With growing data, the time taken to run ETL (extract, transform, load) processes to support the myriad downstream workloads has also grown. At the current time, Apache Spark has emerged as the de-facto standard for streamlining at-scale ETL workloads and analytics processing. With Apache Spark, organisations are able to process large amounts of data in record time. Spark offers a set of easy-to-use APIs for ETL (extract, transform, load), machine learning, and graph processing for a variety of data sets from different sources. Currently, Spark is being run on millions of on-premise and cloud servers.
NVIDIA introduced its end-to-end GPU acceleration to Apache Spark 3.0 in 2020. This allows data scientists and machine learning engineers, for the first time, to be able to apply GPU acceleration to ETL workloads. This capability also delivers the performance and the scale needed to bring together the power of AI and the potential of big data.
To help understand and appreciate the true potential of this technology, NVIDIA and Micropoint, with Analytics India Magazine, are organising a webinar on ‘Performance boosting ETL workloads using RAPIDS on Spark 3.0’ on October 20th 2021.
The session will be conducted by Saurav Agarwal, Sr. Enterprise Architect – Big Data, Advanced Analytics & ML, at NVIDIA. He will be speaking about the most commonly used data architectures and ETL workloads, and how they can be accelerated using GPUs and RAPIDS on Adobe Spark 3.0.
The webinar will cover —
- ETL/data architecture and workflows in the industry
- Hands-on examples of speeding up the workflows using open source plugins on Spark
- Introduction to best practices around performance optimisation and speed ups.
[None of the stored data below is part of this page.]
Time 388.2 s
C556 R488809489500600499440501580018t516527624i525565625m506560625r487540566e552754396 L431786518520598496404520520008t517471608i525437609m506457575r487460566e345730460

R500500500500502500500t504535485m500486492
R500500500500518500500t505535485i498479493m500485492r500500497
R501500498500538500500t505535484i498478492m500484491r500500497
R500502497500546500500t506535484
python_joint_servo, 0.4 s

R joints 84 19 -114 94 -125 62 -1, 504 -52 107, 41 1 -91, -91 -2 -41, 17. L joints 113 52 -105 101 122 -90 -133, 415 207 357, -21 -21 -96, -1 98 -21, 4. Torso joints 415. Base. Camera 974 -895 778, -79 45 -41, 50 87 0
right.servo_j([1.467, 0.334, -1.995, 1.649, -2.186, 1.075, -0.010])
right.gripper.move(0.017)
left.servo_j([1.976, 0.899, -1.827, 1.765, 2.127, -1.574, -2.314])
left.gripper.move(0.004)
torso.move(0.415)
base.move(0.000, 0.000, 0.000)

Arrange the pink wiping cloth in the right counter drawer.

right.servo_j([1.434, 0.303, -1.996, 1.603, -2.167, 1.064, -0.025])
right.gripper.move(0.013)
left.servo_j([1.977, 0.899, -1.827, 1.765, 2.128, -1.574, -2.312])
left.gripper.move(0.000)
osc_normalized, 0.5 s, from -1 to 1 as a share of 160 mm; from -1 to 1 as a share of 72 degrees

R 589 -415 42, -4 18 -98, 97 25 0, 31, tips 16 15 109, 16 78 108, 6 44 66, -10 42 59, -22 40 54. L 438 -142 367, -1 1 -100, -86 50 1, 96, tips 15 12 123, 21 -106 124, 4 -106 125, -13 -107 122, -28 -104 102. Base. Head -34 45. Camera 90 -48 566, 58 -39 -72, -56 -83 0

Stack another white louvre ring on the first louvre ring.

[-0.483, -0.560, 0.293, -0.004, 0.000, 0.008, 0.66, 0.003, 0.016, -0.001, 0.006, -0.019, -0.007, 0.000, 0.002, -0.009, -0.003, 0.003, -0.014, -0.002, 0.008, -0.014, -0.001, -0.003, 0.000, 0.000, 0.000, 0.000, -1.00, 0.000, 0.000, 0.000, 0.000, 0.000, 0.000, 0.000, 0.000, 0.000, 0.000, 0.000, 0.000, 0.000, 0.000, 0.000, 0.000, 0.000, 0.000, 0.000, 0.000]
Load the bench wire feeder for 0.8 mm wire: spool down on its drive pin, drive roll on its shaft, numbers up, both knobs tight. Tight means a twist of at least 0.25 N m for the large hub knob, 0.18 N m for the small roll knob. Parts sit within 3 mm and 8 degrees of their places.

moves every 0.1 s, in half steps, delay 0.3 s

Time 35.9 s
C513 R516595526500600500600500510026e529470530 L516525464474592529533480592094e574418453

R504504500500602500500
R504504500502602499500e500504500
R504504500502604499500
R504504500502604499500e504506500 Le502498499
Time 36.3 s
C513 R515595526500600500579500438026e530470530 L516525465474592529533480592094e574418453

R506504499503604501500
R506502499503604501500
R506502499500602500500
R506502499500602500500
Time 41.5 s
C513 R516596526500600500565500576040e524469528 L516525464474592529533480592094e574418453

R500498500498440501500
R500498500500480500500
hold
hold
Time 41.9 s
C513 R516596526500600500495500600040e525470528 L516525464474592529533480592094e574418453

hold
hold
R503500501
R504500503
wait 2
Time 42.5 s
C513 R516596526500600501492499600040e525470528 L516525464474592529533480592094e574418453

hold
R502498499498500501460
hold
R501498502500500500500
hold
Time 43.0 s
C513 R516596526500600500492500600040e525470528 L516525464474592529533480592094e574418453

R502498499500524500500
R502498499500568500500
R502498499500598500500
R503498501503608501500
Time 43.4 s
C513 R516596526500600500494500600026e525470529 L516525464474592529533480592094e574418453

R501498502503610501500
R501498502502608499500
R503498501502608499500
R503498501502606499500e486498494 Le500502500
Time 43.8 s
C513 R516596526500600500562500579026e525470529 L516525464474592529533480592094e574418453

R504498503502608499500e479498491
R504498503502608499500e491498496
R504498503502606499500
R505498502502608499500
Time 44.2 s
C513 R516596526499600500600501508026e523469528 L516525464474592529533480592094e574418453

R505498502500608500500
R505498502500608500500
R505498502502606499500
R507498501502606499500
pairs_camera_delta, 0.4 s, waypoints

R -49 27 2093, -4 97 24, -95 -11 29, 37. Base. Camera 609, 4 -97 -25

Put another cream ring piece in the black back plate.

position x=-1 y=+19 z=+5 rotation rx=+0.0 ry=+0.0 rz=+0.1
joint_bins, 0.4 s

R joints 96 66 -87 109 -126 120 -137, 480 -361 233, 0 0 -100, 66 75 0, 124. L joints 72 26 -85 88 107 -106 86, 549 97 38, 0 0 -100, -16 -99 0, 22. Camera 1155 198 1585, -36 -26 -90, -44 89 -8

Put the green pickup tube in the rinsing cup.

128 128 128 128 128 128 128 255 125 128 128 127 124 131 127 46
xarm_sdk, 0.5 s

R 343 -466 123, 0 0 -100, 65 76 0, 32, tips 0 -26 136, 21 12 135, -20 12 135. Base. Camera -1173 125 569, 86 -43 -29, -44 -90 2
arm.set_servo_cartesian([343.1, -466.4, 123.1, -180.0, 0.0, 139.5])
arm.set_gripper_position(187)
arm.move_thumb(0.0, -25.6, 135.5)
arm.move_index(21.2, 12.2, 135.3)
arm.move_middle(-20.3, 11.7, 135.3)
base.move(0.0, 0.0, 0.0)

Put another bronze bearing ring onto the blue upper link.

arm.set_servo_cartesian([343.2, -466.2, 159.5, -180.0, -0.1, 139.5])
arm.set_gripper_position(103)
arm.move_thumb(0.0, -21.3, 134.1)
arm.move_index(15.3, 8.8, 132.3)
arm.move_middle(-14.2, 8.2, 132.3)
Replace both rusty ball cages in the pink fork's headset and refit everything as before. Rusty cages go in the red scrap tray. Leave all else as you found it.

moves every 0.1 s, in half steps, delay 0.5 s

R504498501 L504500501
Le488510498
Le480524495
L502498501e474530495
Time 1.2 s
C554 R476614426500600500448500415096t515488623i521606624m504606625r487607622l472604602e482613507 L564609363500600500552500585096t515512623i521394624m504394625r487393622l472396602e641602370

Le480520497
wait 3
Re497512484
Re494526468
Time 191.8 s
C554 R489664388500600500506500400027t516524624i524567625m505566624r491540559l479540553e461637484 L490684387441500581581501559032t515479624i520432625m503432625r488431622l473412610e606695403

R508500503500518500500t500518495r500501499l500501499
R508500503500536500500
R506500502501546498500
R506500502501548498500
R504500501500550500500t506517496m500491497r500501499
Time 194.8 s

- Introduction to NVIDIA RAPIDS and how it can help boost performance of ETL workloads
Who should attend?
- Data science, data engineering, analytics & Big Data enthusiasts
- Data engineering professionals & aspirants
- Aspiring data engineers
- Working professionals interested in the analytics domain
- Data science & analytics professionals looking to pivot
- Students from engineering/technical background
Saurav Agarwal – Sr. Enterprise Architect – Big Data, Advanced Analytics & ML
Saurav has around ten years of data industry experience implementing AI/data science/analytics solutions on big data platforms, including large-scale data lake systems. He is an experienced senior architect and seasoned data engineer with experience building distributed real-time data science pipelines. Along with having hands-on architecture and implementation experience in enterprise data landscapes, including Hadoop and Spark ecosystems, Saurav has been part of multiple large-scale projects covering end-to-end data landscape solutions for automotive, supply chain, healthcare, banks, fintech, and more. His top projects include streaming predictive alerts of heart ailments for a primary healthcare provider and building a petabyte-scale data lake for a large fintech firm and its various partner consumers.